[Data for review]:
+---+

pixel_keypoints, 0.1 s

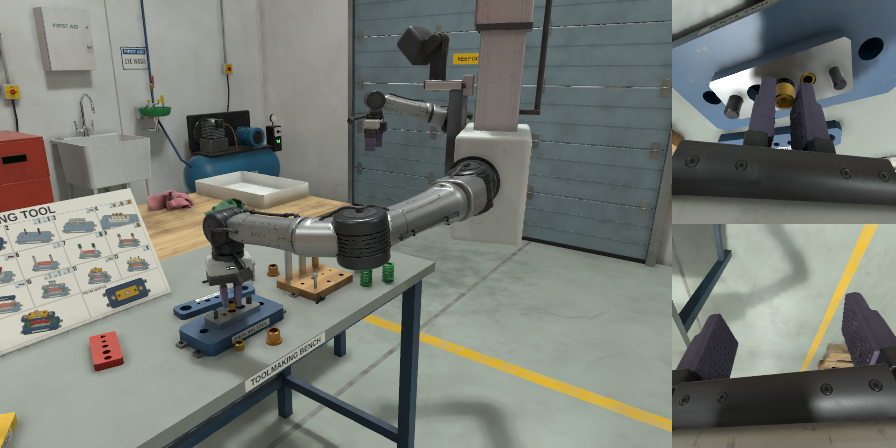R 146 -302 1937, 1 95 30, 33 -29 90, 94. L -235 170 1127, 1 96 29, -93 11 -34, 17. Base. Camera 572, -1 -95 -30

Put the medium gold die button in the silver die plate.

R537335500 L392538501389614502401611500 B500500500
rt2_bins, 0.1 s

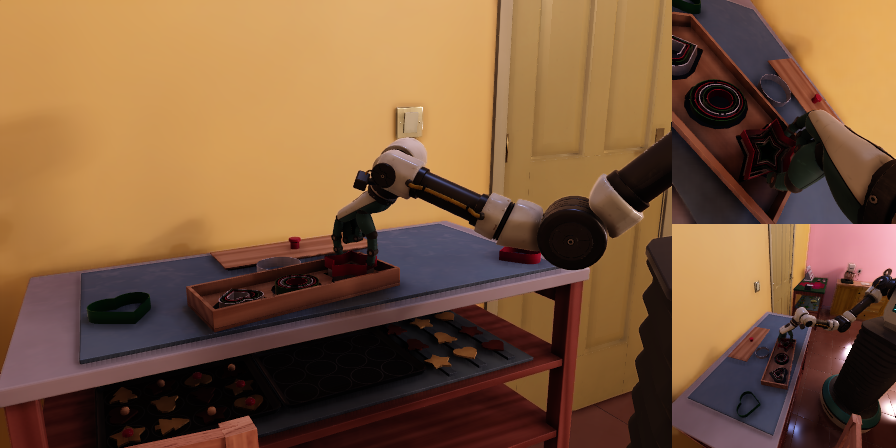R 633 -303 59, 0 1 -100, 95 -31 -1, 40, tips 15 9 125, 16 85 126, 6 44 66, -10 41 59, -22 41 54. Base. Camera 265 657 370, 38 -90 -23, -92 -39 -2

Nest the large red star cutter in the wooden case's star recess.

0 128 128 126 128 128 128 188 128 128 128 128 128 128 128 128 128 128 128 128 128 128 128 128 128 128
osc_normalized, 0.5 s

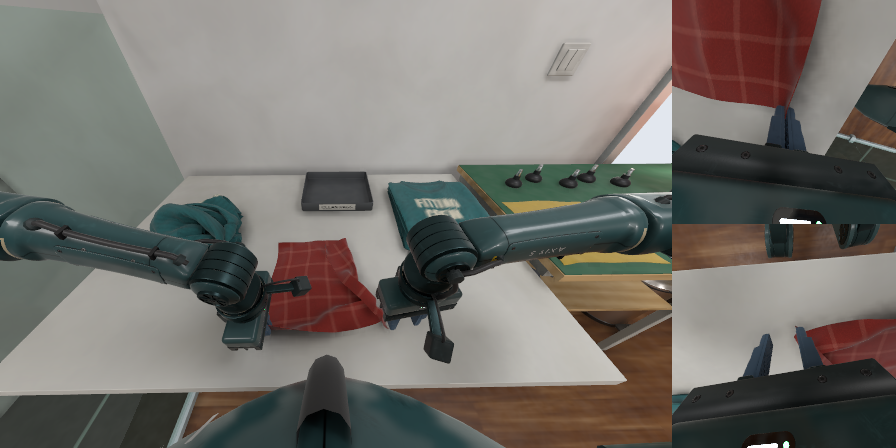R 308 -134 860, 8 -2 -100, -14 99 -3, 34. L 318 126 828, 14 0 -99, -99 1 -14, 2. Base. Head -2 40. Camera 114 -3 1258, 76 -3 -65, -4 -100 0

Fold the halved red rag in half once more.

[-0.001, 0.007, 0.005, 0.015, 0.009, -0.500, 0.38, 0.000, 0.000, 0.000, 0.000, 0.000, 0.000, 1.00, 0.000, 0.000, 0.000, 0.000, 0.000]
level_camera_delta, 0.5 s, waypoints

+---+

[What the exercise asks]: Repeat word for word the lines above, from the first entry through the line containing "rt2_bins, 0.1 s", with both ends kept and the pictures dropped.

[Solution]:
pixel_keypoints, 0.1 s

R 146 -302 1937, 1 95 30, 33 -29 90, 94. L -235 170 1127, 1 96 29, -93 11 -34, 17. Base. Camera 572, -1 -95 -30

Put the medium gold die button in the silver die plate.

R537335500 L392538501389614502401611500 B500500500
rt2_bins, 0.1 s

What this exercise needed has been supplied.